29 Eylül 2013 Pazar

İkinci Basın Açıklamam: Meslek seçimi trajedim

Sayın okuyucu, bilgisayarından bu yazıyı okuyan sayın sen, telefonundan bu yazıyı okuyan sevgili sen, arkadaşının tavisyesiyle okuyan sen, sayın dostum ve sevgili misafirler.
Bugün burada çok "ses" getiren ilk basın açıklamamın ardından ikinci bombayı (!) patlatmak için toplandık. Hayır siz patlatmayacaksınız, ben patlatacağım ve siz izleyeceksiniz. Daha doğrusu okuyacaksınız.
...
Esprili bir giriş olsun dedim, abartacak bir durum yok. Yalnızca bir karar verdim ve karar verme sürecimin mesleki kararının eşiğinde olanlara "ders" olması için paylaşayım dedim. Trajedi falan... Yok yok. Bu daha çok Cyrano de Bergerac kıvamında bir mutluluk.
...
Biliyorsunuz geçen sene özgüvenimi sallayıp yerle bir eden bir kurumda zihin engelliler öğretmenliği yapmıştım. Daha sonra ÖYP'ye başvurup Hacettepe Üniversitesi'ni kazanmıştım. Araştırma görevlisi olacağım diye bir havalardaydım ama evde boş oturup enine boyuna düşününce gerçekleri görmekte gecikmedim.
...
Öncelikle hangi mesleği yapmalıyım sorusunu sormam gerek diye düşündüm ama hayır. Sormam gereken ilk soru "Ne istiyorum/istemiyorum?". Ne istediğim ya da istemediğim tamamen karakterimle, yeteneklerimle ve alışkanlıklarımla ilgiliydi. Şu an için kitap okumaya vakit ayırabilmek, mobinge maruz kalmamak, kendini rahatça ifade edebilmek, tesettürle çalışmak, kendimi geliştirmek, yüksek lisans yapmak, sevdiklerime vakit ayırmak, sinemaya indirim günleri haricinde de gidebilmek ve gelecek için ise çocuklarıma ve eşime vakit ayırmak, gelişmeye devam etmek, öğrenmeye devam etmek.

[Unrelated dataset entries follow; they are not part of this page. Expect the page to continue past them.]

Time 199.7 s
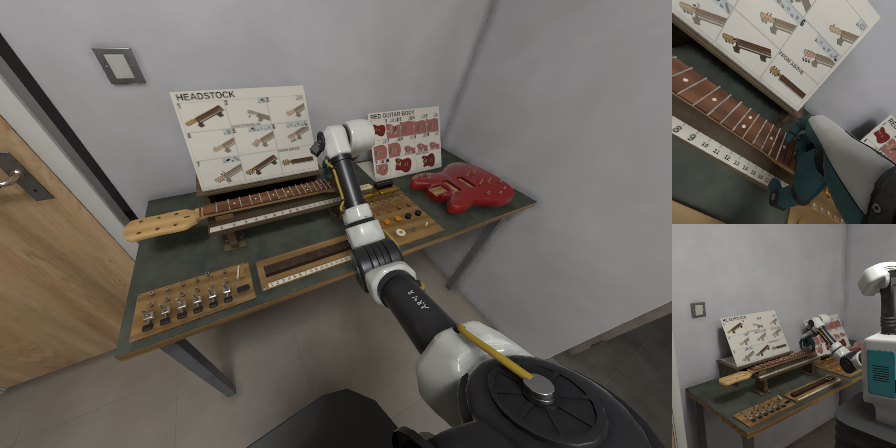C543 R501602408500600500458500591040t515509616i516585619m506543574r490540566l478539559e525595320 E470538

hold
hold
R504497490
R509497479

Bunları gördükten sonra özel eğitimciliği, psikolojik danışmanlığı ve araştırma görevliliğini ayrı ayrı yerlere koydum. İsteklerim hangisiyle en çok uymuyorsa onu eledim, araştırma görevlisi olmak en uzak ihtimaldi bana. Yüksek lisansı ve doktorayı araştırma görevlisi olarak yapmak zorunda değildim ve ayrıca ilerde eğer iyi bir akademisyen olmak istiyorsam iş deneyimi gerekiyordu bana. Bu nedenle ÖYP defterini kapattım. Çevremden birkaç "enayi misin sen" tepkisiyle atlattım bu durumu.

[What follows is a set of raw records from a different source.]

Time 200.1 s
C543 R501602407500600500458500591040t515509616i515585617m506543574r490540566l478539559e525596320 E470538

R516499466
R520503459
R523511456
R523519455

Sonraki tercih özel eğitim ve psikolojik danışmanlık arasındaydı. İsteklerimi ve çalışma şartlarını düşündüğümde bir özel eğitimci olsam psikolojik danışmanlık yönümün kısır kalacağını gördüm ancak psikolojik danışmanlık bana aynı zamanda özel eğitimi de getiriyordu. Bunu fark edince özel eğitimi de hayatımın "hobi" kısmına aldım. Hobi derken, o mavi gözlü tosbalağın gelişimine destek olabilecek kadar güçlü bir hobi...

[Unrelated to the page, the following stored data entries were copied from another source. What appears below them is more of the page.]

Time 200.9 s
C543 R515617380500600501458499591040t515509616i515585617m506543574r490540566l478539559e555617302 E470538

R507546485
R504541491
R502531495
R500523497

Ardından iş aramaya koyuldum. Seneye KPSS'ye kadar idare edecek, nişanı falan aradan çıkarabilmemi sağlayacak bir iş... Beş günlük bir araştırmanın ardından o da tamam oldu. İlk aradığım kurum o kadar şeker ve tatlı bir kurum çıktı ki sanırım seneye olacak olan KPSS şu an için umrumda değil. Hem bir özel eğitim merkezinde çalışmak hem de bir psikolojik danışman olmak bence harika bir deneyim olacak. Şimdiden çok heyecanlıyım. Ki lise yıllarında bunun hayalini kuran kızcağıza selam olsun.
...
Bu süreçte en çok ilgimi çeken mevzu "etiket" mevzusuydu. Araştırma görevlisi olmanın "etiketi" milleti cezbediyor, biliyorum. Birçok ya da birkaç araştırma görevlisi olan arkadaşımdaki keskin üslup değişikliği buna en güzel örnekti benim gözümde. İstemediğim, sırf adım olacak diye gittiğim bir işten gelecek tek hayır, arkadaş sohbetlerinde küstah konuşabilme lüksünü sağlamak olacaktı. Bu tercih benim karakterime aykırıydı.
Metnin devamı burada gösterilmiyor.